Advantages of Supply Chain Finance
We can understand that SCF aims to please both sides of a supply chain, i.e. buyer and supplier. Therefore, the key concept behind Supply Chain Finance is precisely to provide suppliers with access to advantageous financing facilities, including the anticipation of deadlines, which will therefore strengthen working capital. As far as buyers are concerned, they can benefit from longer payment terms or discounts with their suppliers.
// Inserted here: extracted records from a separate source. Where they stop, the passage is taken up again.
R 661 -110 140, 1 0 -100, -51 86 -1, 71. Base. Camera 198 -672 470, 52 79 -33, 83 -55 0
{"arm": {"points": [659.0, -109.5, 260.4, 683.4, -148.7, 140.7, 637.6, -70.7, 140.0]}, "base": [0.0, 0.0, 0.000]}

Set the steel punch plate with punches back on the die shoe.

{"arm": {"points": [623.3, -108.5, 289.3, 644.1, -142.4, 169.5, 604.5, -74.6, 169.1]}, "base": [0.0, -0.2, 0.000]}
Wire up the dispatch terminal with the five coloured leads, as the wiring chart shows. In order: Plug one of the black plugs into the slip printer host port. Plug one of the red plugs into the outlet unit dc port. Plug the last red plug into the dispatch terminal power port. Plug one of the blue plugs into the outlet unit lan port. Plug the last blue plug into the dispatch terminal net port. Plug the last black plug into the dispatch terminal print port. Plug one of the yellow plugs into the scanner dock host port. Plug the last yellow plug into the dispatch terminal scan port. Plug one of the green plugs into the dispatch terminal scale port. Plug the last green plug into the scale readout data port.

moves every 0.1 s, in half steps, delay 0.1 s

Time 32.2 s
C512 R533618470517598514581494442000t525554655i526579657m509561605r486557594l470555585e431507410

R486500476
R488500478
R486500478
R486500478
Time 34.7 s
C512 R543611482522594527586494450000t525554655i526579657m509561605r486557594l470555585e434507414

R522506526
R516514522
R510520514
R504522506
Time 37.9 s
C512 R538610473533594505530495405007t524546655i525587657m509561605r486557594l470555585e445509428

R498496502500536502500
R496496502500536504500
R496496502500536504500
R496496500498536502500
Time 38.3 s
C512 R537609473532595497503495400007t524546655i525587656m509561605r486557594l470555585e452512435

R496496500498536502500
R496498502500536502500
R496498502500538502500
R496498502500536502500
Thus, some of the benefits of Supply Chain Finance include:
Suppliers have the option of seeking advance payment as a means of increasing working capital;
Buyers can usually negotiate longer payment terms or discounts with suppliers;
Improvements in cash flow from both suppliers and buyers;
Better management of working capital, since it is possible to negotiate longer maturities for payment;
Business relationships with suppliers tend to be more reliable and stronger
Increased liquidity, as the buyer has the potential to extend payment terms without harming the financial stability of the supplier.
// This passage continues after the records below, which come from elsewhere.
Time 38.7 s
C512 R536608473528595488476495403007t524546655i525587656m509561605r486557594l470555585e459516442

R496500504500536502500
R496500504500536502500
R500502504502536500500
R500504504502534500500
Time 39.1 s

The supply chain can become more resilient during uncertain times as key suppliers have greater financial security.
In addition, suppliers who receive fast payment can maintain a healthy financial base and therefore provide consistent service to the buyer.
Conclusion
SCF seeks to improve the company’s performance in three aspects: growth, profitability and capital utilization. In addition, as we have seen, Supply Chain Finance reduces the Need for Working Capital and the level of indebtedness. If we were to summarize, we could say that Supply Chain Finance is concerned with creating value throughout the supply chain, ensuring win-win relationships that are sustainable especially in the long run.